12-13-2021 12:44 PM
I'm getting the below error after loading my commoncert.cer to CMS when run a "PKI inspect" I posted a question early but at almost 100 views and no answer. I wonder if I'm asking the wrong thing. Attempting to set up CMS. WE have three server CMS1,2,and 3. I create the commoncert.csr on CMS 1. Submitted to my authority for signing. Received them back. Attempting to upload back to CMS with required bundles but lost.
"Checking ssh public keys...not found
Checking user configured certificates and keys...found
File contains a PEM encoded certificate"
11-10-2025 10:42 AM - edited 11-10-2025 11:32 AM
Hi dear @oquindle.bennett
I had the same issue — normalizing the PEM format fixed it.
CMS is very strict about certificate header/footer structure..
You can read this instruction.. to fix your issue >>
It looks like your certificate is in PEM format but not properly normalized,
so Cisco Meeting Server (CMS) can’t fully parse it when you run pki inspect.
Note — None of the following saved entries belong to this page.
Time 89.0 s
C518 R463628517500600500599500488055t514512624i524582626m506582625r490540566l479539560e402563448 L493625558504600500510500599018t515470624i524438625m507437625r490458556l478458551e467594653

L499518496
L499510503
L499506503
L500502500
CMS is very strict about certificate formatting — it only accepts clean PEM or DER files with standard headers.
Here’s what you should check and do:
#1. Confirm the format.The file must begin and end exactly like this:
-----BEGIN CERTIFICATE-----
(Base64 content, no spaces)
-----END CERTIFICATE-----
If those headers or line breaks are missing or inconsistent, CMS won’t recognize the file correctly.
#2. Remove any extra characters or BOM.
Open the file in a plain-text editor (like vi, nano, or Notepad++) and make sure there are no blank lines, spaces, or hidden BOM characters before the “BEGIN CERTIFICATE”.
#3. Convert or normalize the certificate (if needed).
If you suspect corruption or mixed format:
Use OpenSSL to re‑export a clean PEM:
openssl x509 -in commoncert.cer -out commoncert-normalized.pem
Then upload and inspect this normalized file on CMS:
pki inspect commoncert-normalized.pem
#4. If this is the signed certificate for your CSR:Make sure you import it with the matching private key name you used when generating the CSR (for example, callbridge or webadmin):
pki import cert callbridge /tmp/commoncert-normalized.pem
The certificate’s public key must match the private key stored on CMS, otherwise TLS setup will fail.
#5. If your CA provided a certificate chain:Combine all CA and intermediate certificates into a single file (each block has its own BEGIN/END lines):
-----BEGIN CERTIFICATE-----
(Server cert)
-----END CERTIFICATE-----
-----BEGIN CERTIFICATE-----
(Intermediate)
-----END CERTIFICATE-----
-----BEGIN CERTIFICATE-----
(Root)
-----END CERTIFICATE-----
Then import that chain:
pki import chain chain.pem
After those steps, pki inspect should show Subject, Issuer, and Validity details — confirming the CMS now recognizes it properly.